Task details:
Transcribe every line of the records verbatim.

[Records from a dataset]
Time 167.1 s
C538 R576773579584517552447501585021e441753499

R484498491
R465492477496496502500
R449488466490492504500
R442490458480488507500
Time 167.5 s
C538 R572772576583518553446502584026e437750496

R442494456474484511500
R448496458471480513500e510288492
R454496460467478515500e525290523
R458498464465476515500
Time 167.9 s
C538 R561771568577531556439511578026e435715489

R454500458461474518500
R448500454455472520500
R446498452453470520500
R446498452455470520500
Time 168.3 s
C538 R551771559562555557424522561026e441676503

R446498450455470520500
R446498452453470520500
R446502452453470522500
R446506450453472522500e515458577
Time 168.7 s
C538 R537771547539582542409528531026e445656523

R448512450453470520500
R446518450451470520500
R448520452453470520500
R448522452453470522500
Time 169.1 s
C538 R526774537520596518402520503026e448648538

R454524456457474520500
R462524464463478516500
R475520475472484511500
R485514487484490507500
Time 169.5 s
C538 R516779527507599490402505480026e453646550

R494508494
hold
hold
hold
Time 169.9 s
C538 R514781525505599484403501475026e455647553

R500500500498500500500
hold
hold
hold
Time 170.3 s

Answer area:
Time 167.1 s
C538 R576773579584517552447501585021e441753499

R484498491
R465492477496496502500
R449488466490492504500
R442490458480488507500
Time 167.5 s
C538 R572772576583518553446502584026e437750496

R442494456474484511500
R448496458471480513500e510288492
R454496460467478515500e525290523
R458498464465476515500
Time 167.9 s
C538 R561771568577531556439511578026e435715489

R454500458461474518500
R448500454455472520500
R446498452453470520500
R446498452455470520500
Time 168.3 s
C538 R551771559562555557424522561026e441676503

R446498450455470520500
R446498452453470520500
R446502452453470522500
R446506450453472522500e515458577
Time 168.7 s
C538 R537771547539582542409528531026e445656523

R448512450453470520500
R446518450451470520500
R448520452453470520500
R448522452453470522500
Time 169.1 s
C538 R526774537520596518402520503026e448648538

R454524456457474520500
R462524464463478516500
R475520475472484511500
R485514487484490507500
Time 169.5 s
C538 R516779527507599490402505480026e453646550

R494508494
hold
hold
hold
Time 169.9 s
C538 R514781525505599484403501475026e455647553

R500500500498500500500
hold
hold
hold
Time 170.3 s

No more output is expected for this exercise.